So now we need to know when $f(x) < 2$ and when $f(x) \ge 2$.

$$f(x) = \begin{cases} 2x + 1, & x \le 0 \\ x^2, & x > 0 \end{cases} $$

Let's look at one piece of $f$ at a time. On the first piece, $2x + 1 \ge 2$ means $x \ge 1/2$. But this is impossible because $x \le 0$ on the first piece. Also on the first piece, $2x + 1 < 2$ means $x < 1/2$. Well, on the first piece we have $x \le 0 < 1/2$, therefore $f(x) < 2$ on the entire first piece, i.e., $f(x) < 2$ if $x \le 0$.

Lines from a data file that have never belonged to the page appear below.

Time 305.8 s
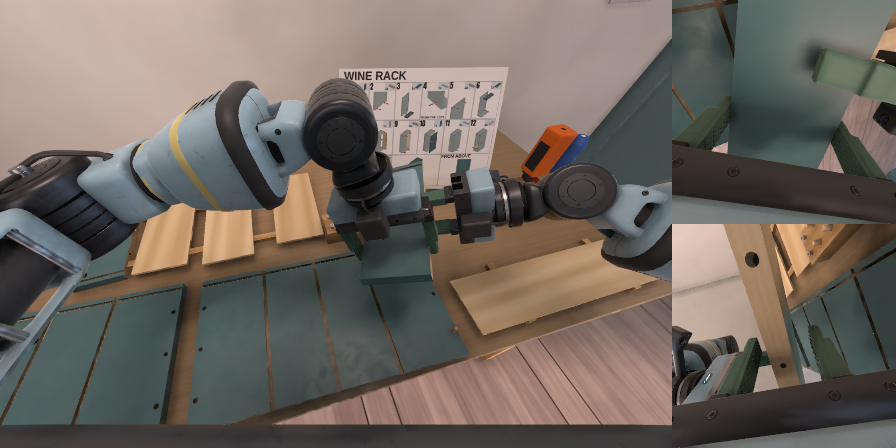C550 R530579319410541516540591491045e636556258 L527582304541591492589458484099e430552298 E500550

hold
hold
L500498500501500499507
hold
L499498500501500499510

On the second piece, $x^2 \ge 2$ means $x \ge \sqrt{2}$ or $x \le -\sqrt{2}$. On the second piece we always have $x > 0$, therefore we have $x^2 \ge 2$ when $x \ge \sqrt{2}$. Also on the second piece, $x^2 < 2$ means $-\sqrt{2} < x < \sqrt{2}$. And since on the second piece we always have $x > 0$, then we must have $0 < x < \sqrt{2}$ in order to have $x^2 < 2$.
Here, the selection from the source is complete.